La poetisa, se ocupó ante nuestra
plácida mirada de los pájaros, las fuentes, el huerto; y, a media noche, de las
palabras, su pasión y su credo. Contó para la representación de su vida con
cómplices suficientes: con sus padres y sus hermanos, con alguna amistad; un
gran amor platónico, el que nos mencionó como Maestro. Su mundo, feliz y pleno
a nuestros ojos. Tan solo una nostalgia presenciamos, la imposibilidad de
publicar, la búsqueda de lectores más allá de su entorno. Al principio de la
obra nos dio a probar una de sus tartas; al final, fue íntegra su entrega a
través del baúl que contenía su mayor tesoro, miles de versos.
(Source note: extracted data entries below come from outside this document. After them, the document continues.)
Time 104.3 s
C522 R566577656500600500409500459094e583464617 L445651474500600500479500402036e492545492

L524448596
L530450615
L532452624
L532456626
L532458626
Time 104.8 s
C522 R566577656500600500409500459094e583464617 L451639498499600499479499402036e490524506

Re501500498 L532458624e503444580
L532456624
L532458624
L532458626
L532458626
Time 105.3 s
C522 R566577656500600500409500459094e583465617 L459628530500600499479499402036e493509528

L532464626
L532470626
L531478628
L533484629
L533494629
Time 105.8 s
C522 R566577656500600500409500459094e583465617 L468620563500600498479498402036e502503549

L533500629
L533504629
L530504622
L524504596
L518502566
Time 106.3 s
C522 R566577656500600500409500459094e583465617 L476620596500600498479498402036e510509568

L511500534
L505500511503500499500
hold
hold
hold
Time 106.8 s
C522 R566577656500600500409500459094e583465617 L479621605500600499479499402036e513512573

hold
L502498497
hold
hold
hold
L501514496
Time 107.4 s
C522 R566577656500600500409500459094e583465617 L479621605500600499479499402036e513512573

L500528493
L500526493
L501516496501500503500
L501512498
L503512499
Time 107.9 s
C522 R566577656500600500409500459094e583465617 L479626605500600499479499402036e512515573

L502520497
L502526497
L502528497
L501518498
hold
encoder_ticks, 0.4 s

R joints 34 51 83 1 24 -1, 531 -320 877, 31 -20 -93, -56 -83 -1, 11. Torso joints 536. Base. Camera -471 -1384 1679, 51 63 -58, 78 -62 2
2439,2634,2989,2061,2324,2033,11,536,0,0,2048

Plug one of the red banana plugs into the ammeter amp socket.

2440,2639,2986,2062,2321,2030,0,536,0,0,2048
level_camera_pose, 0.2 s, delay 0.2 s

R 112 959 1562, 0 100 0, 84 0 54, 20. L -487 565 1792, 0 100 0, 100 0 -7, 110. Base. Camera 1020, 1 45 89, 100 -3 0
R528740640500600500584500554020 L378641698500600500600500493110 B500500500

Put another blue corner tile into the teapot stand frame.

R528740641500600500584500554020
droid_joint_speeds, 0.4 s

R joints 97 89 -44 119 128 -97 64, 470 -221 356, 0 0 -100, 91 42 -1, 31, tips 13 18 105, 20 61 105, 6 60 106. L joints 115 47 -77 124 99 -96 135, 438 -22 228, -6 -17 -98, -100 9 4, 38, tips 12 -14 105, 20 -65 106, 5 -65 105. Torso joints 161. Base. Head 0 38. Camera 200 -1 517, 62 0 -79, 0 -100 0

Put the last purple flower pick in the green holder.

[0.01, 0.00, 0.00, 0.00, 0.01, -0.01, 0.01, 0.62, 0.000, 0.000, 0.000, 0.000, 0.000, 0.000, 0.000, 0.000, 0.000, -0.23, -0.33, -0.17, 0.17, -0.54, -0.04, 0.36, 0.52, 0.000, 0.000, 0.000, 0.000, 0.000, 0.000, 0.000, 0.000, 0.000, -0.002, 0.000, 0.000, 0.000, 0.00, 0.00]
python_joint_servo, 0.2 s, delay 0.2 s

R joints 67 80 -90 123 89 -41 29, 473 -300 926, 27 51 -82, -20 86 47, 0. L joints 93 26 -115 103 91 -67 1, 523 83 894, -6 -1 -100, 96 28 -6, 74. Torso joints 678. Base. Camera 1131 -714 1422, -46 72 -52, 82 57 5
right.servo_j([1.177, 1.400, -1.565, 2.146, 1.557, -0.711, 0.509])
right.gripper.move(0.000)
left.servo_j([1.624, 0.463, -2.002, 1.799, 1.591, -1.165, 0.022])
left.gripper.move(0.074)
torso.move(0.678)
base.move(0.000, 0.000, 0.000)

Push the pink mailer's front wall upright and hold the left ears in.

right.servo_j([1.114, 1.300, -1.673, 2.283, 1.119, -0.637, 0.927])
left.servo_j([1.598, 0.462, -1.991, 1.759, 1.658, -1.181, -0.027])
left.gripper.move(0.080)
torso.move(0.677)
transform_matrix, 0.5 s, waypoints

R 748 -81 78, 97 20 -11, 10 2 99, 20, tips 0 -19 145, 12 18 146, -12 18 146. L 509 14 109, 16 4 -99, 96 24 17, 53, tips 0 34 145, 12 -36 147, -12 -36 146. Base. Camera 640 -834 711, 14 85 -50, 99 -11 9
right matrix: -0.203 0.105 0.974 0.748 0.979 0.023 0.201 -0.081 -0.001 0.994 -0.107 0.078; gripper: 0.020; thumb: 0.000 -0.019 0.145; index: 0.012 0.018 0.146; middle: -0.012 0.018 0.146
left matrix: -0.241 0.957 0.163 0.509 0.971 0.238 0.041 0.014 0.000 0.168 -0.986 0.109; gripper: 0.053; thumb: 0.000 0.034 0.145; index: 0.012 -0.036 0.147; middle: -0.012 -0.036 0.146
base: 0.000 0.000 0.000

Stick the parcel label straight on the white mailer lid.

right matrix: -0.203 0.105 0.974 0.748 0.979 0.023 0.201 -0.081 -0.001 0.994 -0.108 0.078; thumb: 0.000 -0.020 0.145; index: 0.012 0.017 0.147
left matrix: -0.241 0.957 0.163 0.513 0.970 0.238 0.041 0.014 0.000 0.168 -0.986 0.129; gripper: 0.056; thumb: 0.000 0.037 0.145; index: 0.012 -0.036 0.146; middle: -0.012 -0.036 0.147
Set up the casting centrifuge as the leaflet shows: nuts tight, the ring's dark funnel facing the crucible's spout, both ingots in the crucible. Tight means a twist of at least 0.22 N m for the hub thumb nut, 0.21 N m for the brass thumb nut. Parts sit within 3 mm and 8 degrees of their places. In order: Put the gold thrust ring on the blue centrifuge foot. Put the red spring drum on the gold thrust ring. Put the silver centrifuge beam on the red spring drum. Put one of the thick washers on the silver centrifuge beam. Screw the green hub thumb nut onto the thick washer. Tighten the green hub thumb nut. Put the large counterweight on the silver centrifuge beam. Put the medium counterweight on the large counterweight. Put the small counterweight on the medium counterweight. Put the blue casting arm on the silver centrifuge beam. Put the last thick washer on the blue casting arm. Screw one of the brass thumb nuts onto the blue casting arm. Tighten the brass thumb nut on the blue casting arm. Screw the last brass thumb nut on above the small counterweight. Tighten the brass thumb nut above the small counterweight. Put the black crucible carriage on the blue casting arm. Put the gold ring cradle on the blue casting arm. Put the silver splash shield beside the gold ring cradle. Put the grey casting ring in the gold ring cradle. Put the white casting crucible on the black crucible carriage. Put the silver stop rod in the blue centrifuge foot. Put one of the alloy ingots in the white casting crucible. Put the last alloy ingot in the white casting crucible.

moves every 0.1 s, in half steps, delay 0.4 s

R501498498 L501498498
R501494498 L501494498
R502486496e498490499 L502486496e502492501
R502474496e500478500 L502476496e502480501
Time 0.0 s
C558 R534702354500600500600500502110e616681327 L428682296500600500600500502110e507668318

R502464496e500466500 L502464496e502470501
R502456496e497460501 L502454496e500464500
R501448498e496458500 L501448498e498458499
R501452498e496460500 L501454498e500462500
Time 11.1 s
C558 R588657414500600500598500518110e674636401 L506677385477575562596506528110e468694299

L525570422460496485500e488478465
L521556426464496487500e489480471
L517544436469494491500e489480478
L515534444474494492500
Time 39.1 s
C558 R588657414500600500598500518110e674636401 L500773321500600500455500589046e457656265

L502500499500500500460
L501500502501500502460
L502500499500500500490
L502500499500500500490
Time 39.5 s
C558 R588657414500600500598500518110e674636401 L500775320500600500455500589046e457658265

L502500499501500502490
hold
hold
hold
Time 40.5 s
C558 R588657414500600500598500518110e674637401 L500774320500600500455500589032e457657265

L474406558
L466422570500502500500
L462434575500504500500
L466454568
En medio de todo, el misterio. Algo
inconfesable, del otro lado, que impregnó la atmósfera de la sala, que bailó en
las pupilas de la actriz reflejándose de forma inmediata en las nuestras, dilatadas
por la atención hipnótica. Permanecimos conectados a lo esencial como por
encanto, sonreímos con ella y le enjugamos esa tímida lágrima, fruto de una
pérdida. Pero no hubo ningún drama, nada que nos apartara del gozo de la creación,
ningún dolor que emponzoñase ese placer de escuchar atentamente a Emily
pronunciar una palabra llenando toda la boca de musicalidad cargada de sentido,
de significados nunca tan precisos, pues que se alzan las palabras, se
arremolinan y vuelan, trascienden, se las lleva el viento a otros oídos, a
otros labios.
La tragedia, si la hubiera, es el
agotamiento de la vida, que no el final, pues legamos siempre nuestro ejemplo;
pues siempre se pueden recoger del suelo los muebles, enderezarlos, ponerlos en
su lugar para que recuperen su utilidad y resulten de nuevo confortables y
cálidos.
Es este un trabajo artístico cargado
de esperanza, la misma que enarbolan los que conforman el equipo de teatro
Guindalera, héroes contra el vendaval de la sinrazón que parece pretender
arrasarlo todo. Ellos permanecen en pie y regresan cada día con una sonrisa al
punto de encuentro. Emulemos su coraje y no faltemos a la cita.